После мрачной зимы, изнуряющей туманами и дождями, в марте в Лондоне наступила весна, хрупкая, окрашенная в нежные полутона. Стало светлее и суше. Даже узкая Дин-стрит в Сохо под блеклыми сиренево-розовыми лучами солнца казалась менее убогой и безрадостной. Ленхен с детьми отправлялась в скверик, огороженный железной решеткой, с низенькими, еще безлистыми деревцами и яркой, как водоросли, травой. Маленькие Женни и Лаура, в шубках, из-под которых спускались оборки теплых панталончиков, бегали по серым дорожкам, перебрасываясь мячом. Возле Ленхен играл Эдгар, которого в семье все звали ласково Муш. Иногда мальчик поднимал свое удивительно осмысленное личико с задумчивыми недетскими глазами.
— Муш, лови! — крикнула шалунья Лаура и бросила мяч.
Мальчик неуверенно поднялся на ножки и протянул вверх руки. Потеряв равновесие, упал, ударившись о скамью. Скривив от боли рот, он боролся с собой, чтобы не заплакать, и пытался улыбнуться. На большом выпуклом, как у отца, красивом лбу появился синяк. Ленхен достала из кармана широкой юбки медный пенс и, приложив к ушибленному месту, другой рукой принялась шлепать скамеечку.

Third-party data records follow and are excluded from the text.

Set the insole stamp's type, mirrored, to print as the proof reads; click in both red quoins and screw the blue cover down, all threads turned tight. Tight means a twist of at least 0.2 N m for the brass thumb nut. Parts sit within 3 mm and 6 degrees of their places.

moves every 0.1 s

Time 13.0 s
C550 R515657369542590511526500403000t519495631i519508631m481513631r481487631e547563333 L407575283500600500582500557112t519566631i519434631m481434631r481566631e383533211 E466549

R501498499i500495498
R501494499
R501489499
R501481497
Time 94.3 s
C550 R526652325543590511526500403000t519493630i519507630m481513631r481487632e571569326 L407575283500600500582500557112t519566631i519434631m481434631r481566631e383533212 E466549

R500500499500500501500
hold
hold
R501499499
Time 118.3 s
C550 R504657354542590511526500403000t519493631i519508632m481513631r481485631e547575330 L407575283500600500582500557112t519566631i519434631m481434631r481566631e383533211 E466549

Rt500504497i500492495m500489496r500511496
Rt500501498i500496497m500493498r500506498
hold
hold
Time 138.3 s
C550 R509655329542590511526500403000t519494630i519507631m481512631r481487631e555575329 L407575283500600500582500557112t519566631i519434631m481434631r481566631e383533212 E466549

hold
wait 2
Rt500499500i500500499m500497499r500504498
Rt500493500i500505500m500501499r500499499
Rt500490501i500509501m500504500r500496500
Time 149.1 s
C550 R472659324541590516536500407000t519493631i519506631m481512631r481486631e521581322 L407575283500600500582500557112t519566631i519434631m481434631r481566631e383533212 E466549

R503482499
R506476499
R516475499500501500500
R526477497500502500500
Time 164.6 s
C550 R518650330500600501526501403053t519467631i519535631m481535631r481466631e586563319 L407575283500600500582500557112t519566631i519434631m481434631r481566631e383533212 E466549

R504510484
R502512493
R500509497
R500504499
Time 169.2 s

— Зачем ты ударила Муша, гадкая такая, — приговаривала девушка, хитро сощурив глаза и поглядывая вбок на Муша.
Успокоившись, он с удовольствием смотрел на этот акт отмщения, затем сказал снисходительно:
— Не надо. Ей ведь тоже больно.
Обе сестренки весело засмеялись, и снова началась игра.
В это время Женни Маркс, побледневшая от бессонной ночи, с пятимесячным Генрихом на руках, медленно ходила из угла в угол неуютной, нищенски обставленной комнаты. Было сыро и холодно. Горящий камин давал мало тепла. Малыш был снова болен. Он отказывался от материнской груди, извивался, стараясь высвободить худенькие, крепко спеленатые ножки. Обессилев от крика, ребенок жалобно стонал. Капельки пота выступили на посиневшем личике, и такое страдание отражалось в его глазах, что у Женни подгибались ноги и останавливалось сердце. Не было в мире жертвы, которую она не принесла бы сейчас, чтобы облегчить муки этого беспомощного существа. Сознание бессилия страшнее всего.